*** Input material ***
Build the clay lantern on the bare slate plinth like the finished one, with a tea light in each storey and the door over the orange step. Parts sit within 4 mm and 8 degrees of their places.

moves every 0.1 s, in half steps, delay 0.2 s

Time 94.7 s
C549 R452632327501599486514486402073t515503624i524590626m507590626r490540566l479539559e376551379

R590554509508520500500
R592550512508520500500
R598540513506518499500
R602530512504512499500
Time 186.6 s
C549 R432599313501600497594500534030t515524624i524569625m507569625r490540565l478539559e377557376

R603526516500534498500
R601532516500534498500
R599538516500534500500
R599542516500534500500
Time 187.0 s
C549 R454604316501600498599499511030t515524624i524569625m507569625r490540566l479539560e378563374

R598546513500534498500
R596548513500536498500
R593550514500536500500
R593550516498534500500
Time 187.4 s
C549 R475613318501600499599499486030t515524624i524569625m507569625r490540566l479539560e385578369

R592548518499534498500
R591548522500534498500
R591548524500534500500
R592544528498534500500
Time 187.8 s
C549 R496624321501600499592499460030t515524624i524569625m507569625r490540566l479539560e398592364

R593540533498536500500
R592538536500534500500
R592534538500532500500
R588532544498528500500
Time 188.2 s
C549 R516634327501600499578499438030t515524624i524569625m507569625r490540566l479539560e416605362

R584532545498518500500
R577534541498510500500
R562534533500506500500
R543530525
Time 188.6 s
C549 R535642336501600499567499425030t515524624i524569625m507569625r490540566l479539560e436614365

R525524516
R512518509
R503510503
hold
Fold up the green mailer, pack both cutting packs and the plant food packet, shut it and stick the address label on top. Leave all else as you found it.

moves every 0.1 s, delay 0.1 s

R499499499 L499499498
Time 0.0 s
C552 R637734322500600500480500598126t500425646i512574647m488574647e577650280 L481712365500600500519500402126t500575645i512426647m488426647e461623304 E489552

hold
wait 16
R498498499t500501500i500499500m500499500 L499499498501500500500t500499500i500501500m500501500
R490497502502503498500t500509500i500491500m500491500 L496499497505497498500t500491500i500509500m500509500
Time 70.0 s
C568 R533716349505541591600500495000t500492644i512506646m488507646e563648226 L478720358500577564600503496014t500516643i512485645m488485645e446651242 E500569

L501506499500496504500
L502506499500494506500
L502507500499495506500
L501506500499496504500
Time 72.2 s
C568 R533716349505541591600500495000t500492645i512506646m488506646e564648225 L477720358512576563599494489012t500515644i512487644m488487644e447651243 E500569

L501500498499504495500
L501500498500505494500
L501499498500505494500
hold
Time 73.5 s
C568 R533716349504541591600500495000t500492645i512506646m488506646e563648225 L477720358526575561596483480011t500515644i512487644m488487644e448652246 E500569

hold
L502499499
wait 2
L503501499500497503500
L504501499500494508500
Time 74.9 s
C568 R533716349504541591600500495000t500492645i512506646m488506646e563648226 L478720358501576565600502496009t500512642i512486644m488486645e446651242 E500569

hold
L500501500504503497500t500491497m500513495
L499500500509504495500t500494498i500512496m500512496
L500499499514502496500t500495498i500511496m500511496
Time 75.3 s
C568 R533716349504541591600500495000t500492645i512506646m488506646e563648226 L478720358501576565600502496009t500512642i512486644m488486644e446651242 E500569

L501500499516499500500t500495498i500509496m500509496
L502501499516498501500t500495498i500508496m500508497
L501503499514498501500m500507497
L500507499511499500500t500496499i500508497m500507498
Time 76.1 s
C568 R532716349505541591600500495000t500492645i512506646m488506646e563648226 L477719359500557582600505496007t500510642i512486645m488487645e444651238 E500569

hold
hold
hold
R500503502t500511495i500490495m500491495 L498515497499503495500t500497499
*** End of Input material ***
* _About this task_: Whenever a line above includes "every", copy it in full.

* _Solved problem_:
moves every 0.1 s, in half steps, delay 0.2 s
moves every 0.1 s, delay 0.1 s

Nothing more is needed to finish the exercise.